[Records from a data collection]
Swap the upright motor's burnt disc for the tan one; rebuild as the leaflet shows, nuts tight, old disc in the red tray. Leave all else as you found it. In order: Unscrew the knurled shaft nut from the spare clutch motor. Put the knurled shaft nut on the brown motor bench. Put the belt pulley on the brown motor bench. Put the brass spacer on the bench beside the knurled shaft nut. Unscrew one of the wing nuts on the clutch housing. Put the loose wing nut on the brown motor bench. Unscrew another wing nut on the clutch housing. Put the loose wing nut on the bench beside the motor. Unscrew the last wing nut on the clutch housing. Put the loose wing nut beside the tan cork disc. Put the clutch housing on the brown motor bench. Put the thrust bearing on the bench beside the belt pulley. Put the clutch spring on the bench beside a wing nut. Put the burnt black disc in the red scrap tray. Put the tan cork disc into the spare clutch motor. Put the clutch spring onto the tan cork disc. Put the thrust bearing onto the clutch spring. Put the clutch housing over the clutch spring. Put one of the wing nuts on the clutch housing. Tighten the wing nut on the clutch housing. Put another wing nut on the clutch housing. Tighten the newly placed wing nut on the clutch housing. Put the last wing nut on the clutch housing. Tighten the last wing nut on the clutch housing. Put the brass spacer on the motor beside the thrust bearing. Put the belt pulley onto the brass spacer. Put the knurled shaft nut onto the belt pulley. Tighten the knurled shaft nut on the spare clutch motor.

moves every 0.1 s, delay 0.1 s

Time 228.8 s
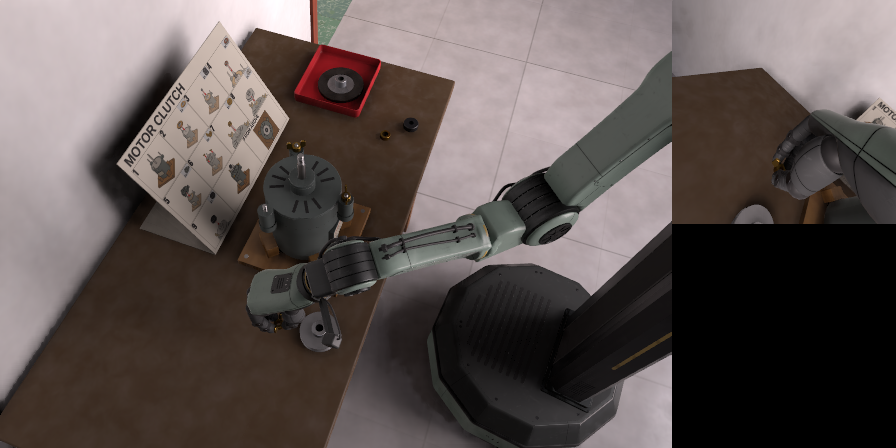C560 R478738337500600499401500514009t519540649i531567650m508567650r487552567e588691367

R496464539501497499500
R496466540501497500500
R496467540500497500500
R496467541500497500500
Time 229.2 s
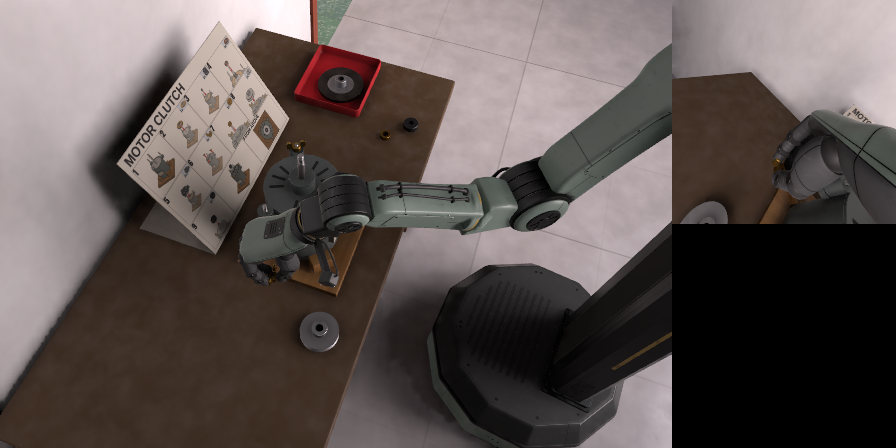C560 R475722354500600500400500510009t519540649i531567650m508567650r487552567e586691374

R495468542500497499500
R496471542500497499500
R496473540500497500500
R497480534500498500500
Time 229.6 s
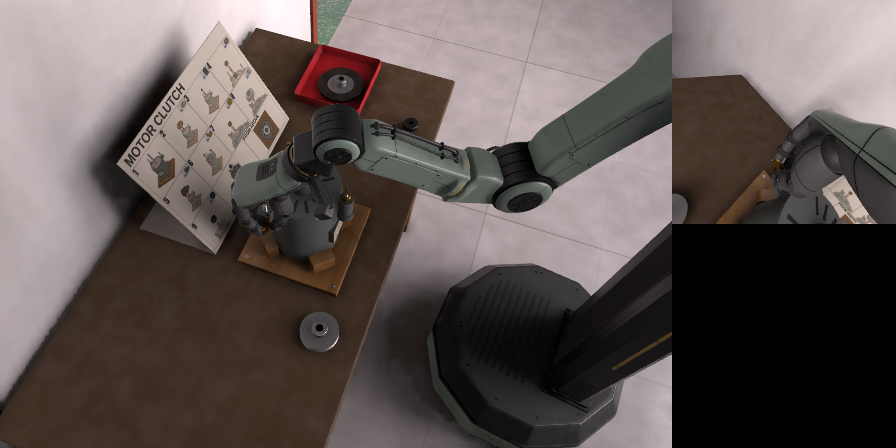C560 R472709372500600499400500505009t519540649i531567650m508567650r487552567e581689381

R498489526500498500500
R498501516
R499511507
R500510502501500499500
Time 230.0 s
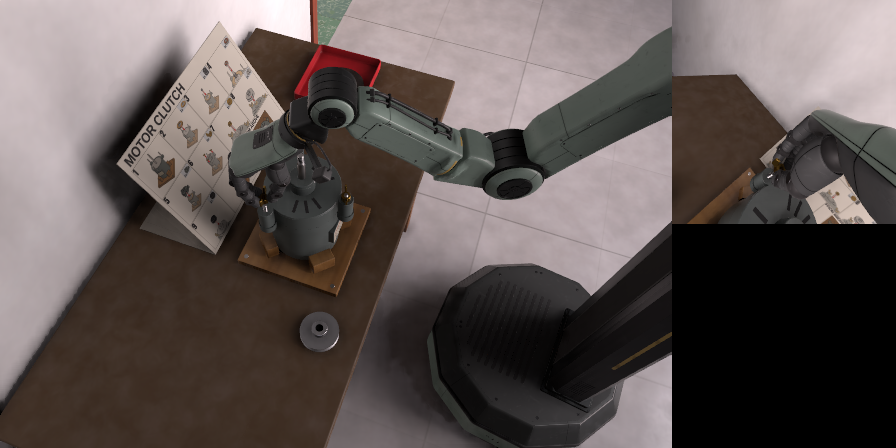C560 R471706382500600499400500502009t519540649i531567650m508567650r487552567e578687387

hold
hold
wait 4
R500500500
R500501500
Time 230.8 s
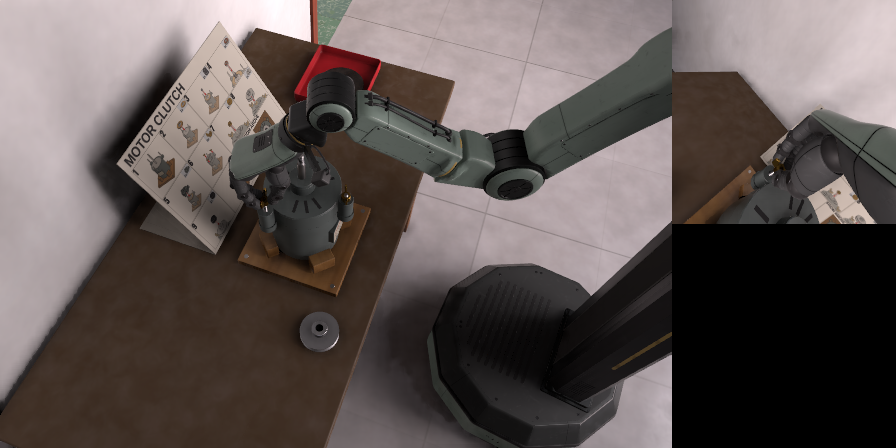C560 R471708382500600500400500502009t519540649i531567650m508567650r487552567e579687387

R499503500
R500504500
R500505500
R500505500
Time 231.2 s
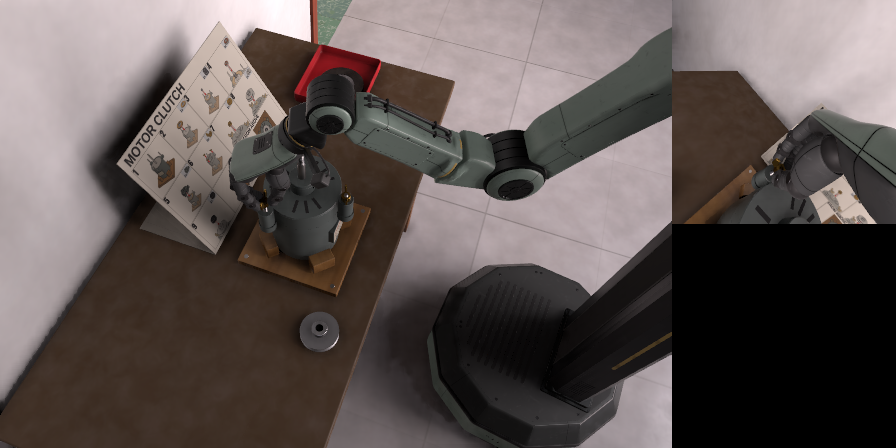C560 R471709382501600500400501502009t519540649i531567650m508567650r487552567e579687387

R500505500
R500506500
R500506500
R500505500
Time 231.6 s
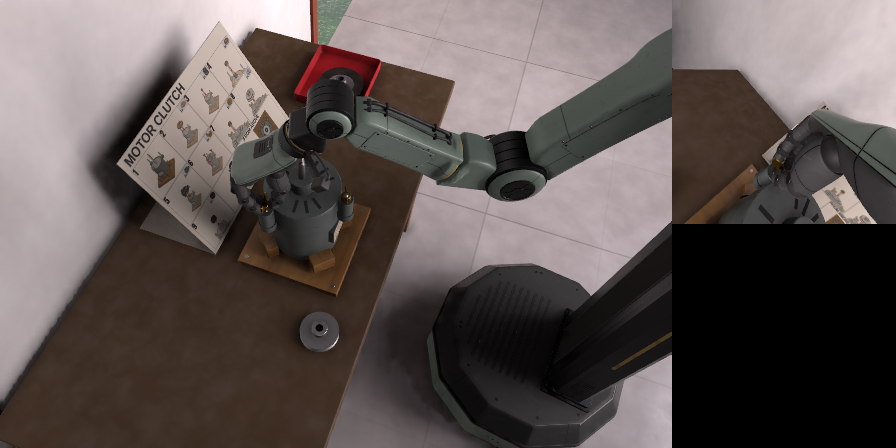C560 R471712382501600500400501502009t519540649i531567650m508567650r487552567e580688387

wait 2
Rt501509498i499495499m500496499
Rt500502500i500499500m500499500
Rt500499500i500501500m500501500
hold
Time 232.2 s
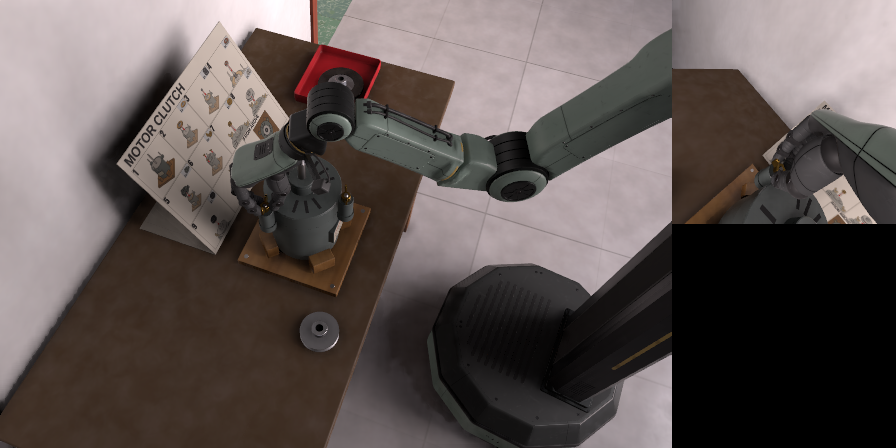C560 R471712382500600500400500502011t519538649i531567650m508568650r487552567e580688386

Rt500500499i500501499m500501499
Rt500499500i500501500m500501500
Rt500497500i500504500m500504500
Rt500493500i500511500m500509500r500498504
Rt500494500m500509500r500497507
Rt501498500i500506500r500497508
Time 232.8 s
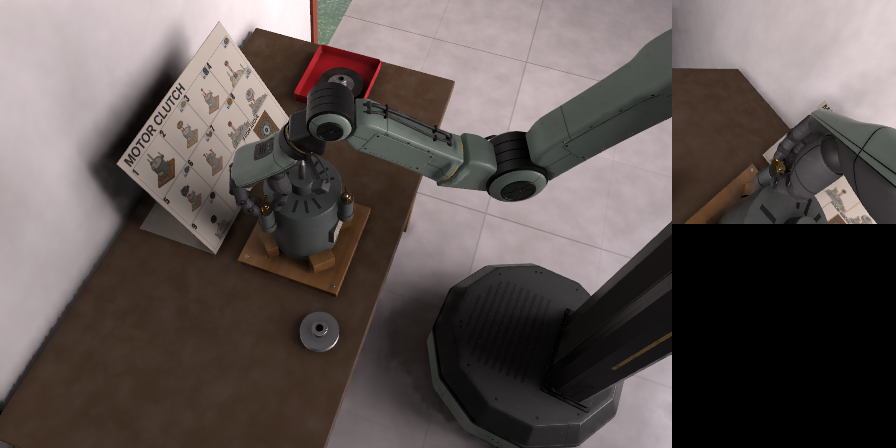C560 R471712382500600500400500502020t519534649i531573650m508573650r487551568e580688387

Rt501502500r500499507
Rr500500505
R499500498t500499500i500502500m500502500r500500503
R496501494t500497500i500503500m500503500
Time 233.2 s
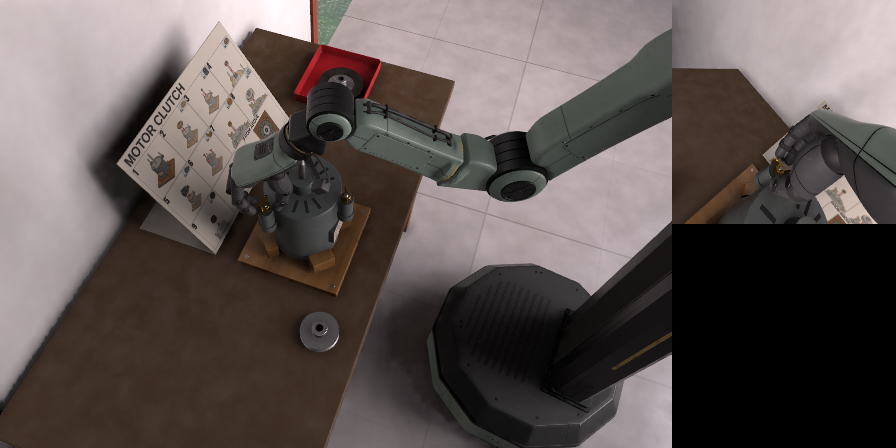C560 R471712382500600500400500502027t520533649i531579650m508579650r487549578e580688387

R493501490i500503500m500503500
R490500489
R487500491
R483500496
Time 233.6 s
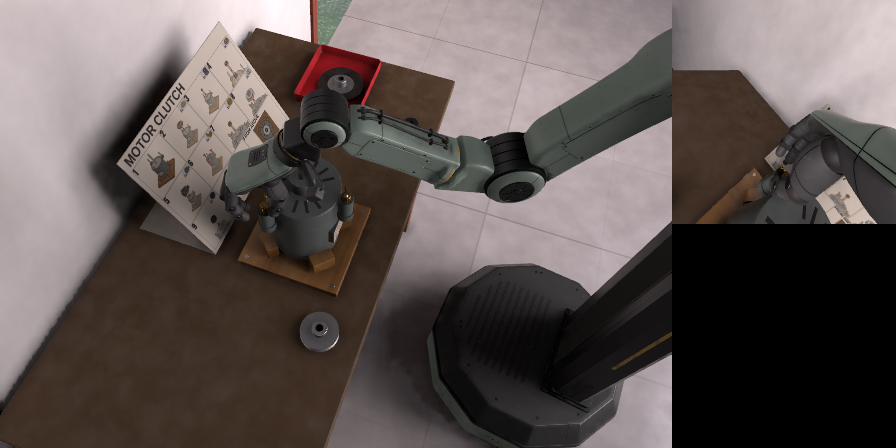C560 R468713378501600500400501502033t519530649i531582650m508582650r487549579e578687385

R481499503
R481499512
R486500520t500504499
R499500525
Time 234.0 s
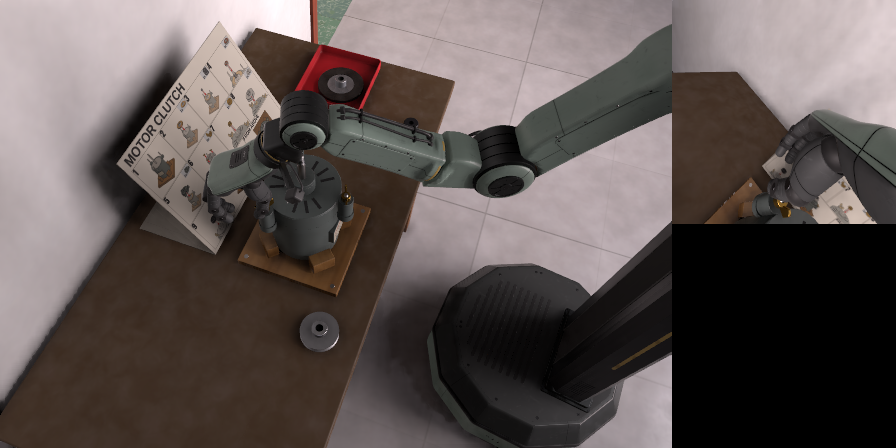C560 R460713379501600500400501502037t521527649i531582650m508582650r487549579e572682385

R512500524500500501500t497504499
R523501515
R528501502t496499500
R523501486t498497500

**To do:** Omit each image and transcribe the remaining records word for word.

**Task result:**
Swap the upright motor's burnt disc for the tan one; rebuild as the leaflet shows, nuts tight, old disc in the red tray. Leave all else as you found it. In order: Unscrew the knurled shaft nut from the spare clutch motor. Put the knurled shaft nut on the brown motor bench. Put the belt pulley on the brown motor bench. Put the brass spacer on the bench beside the knurled shaft nut. Unscrew one of the wing nuts on the clutch housing. Put the loose wing nut on the brown motor bench. Unscrew another wing nut on the clutch housing. Put the loose wing nut on the bench beside the motor. Unscrew the last wing nut on the clutch housing. Put the loose wing nut beside the tan cork disc. Put the clutch housing on the brown motor bench. Put the thrust bearing on the bench beside the belt pulley. Put the clutch spring on the bench beside a wing nut. Put the burnt black disc in the red scrap tray. Put the tan cork disc into the spare clutch motor. Put the clutch spring onto the tan cork disc. Put the thrust bearing onto the clutch spring. Put the clutch housing over the clutch spring. Put one of the wing nuts on the clutch housing. Tighten the wing nut on the clutch housing. Put another wing nut on the clutch housing. Tighten the newly placed wing nut on the clutch housing. Put the last wing nut on the clutch housing. Tighten the last wing nut on the clutch housing. Put the brass spacer on the motor beside the thrust bearing. Put the belt pulley onto the brass spacer. Put the knurled shaft nut onto the belt pulley. Tighten the knurled shaft nut on the spare clutch motor.

moves every 0.1 s, delay 0.1 s

Time 228.8 s
C560 R478738337500600499401500514009t519540649i531567650m508567650r487552567e588691367

R496464539501497499500
R496466540501497500500
R496467540500497500500
R496467541500497500500
Time 229.2 s
C560 R475722354500600500400500510009t519540649i531567650m508567650r487552567e586691374

R495468542500497499500
R496471542500497499500
R496473540500497500500
R497480534500498500500
Time 229.6 s
C560 R472709372500600499400500505009t519540649i531567650m508567650r487552567e581689381

R498489526500498500500
R498501516
R499511507
R500510502501500499500
Time 230.0 s
C560 R471706382500600499400500502009t519540649i531567650m508567650r487552567e578687387

hold
hold
wait 4
R500500500
R500501500
Time 230.8 s
C560 R471708382500600500400500502009t519540649i531567650m508567650r487552567e579687387

R499503500
R500504500
R500505500
R500505500
Time 231.2 s
C560 R471709382501600500400501502009t519540649i531567650m508567650r487552567e579687387

R500505500
R500506500
R500506500
R500505500
Time 231.6 s
C560 R471712382501600500400501502009t519540649i531567650m508567650r487552567e580688387

wait 2
Rt501509498i499495499m500496499
Rt500502500i500499500m500499500
Rt500499500i500501500m500501500
hold
Time 232.2 s
C560 R471712382500600500400500502011t519538649i531567650m508568650r487552567e580688386

Rt500500499i500501499m500501499
Rt500499500i500501500m500501500
Rt500497500i500504500m500504500
Rt500493500i500511500m500509500r500498504
Rt500494500m500509500r500497507
Rt501498500i500506500r500497508
Time 232.8 s
C560 R471712382500600500400500502020t519534649i531573650m508573650r487551568e580688387

Rt501502500r500499507
Rr500500505
R499500498t500499500i500502500m500502500r500500503
R496501494t500497500i500503500m500503500
Time 233.2 s
C560 R471712382500600500400500502027t520533649i531579650m508579650r487549578e580688387

R493501490i500503500m500503500
R490500489
R487500491
R483500496
Time 233.6 s
C560 R468713378501600500400501502033t519530649i531582650m508582650r487549579e578687385

R481499503
R481499512
R486500520t500504499
R499500525
Time 234.0 s
C560 R460713379501600500400501502037t521527649i531582650m508582650r487549579e572682385

R512500524500500501500t497504499
R523501515
R528501502t496499500
R523501486t498497500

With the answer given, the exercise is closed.